Non-interest income for the second quarter of 2025 was $57.0 million, a decrease of $1.4 million from $58.4 million in the previous quarter and $1.4 million higher than $55.6 million in the second quarter of 2024. The decrease in the second quarter of 2025 compared to the prior quarter was due to lower foreign exchange volumes and lower custody and other administrative fees partially offset by higher trust revenue and other non-interest income. Non-interest income in the second quarter of 2025 was higher than the second quarter of 2024 primarily due to higher banking fees from both card volume and incentive programs, higher trust income, increases in asset management fees, and offset by lower foreign exchange volume.

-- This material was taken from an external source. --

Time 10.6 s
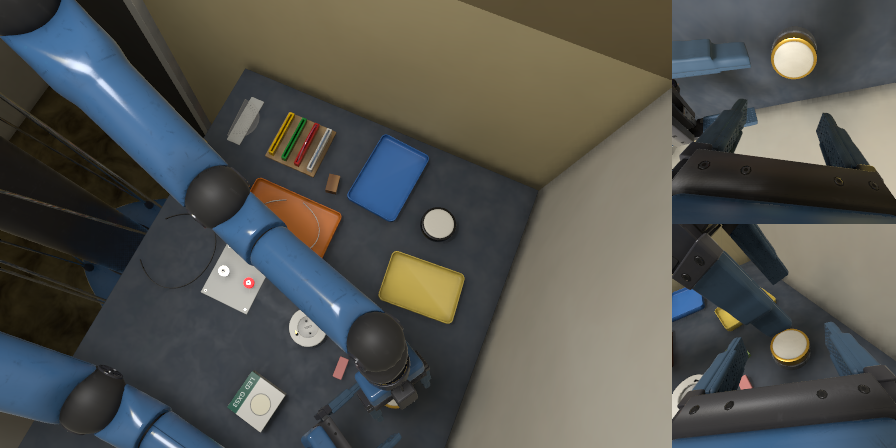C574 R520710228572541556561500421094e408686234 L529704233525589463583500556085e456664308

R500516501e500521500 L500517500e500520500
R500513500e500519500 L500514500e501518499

Non-interest expenses were $91.8 million in the second quarter of 2025, compared to $93.2 million in the previous quarter and $91.1 million in the second quarter of 2024. Core non-interest expenses 1 of $91.4 million in the second quarter of 2025 were higher compared to the $90.3 million incurred in the previous quarter and the $90.3 million in the second quarter of 2024. Core non-interest expenses 1 in the second quarter of 2025 were higher compared to the prior quarter due to increased salary and other employee benefits offset by lower non-income taxes and other non-interest expenses. Core non-interest expenses 1 in the second quarter of 2025 were higher compared to the second quarter of 2024, due to increased salary and other employee benefits, and increased property maintenance cost offset by lower technology and communications cost and professional and outside services cost.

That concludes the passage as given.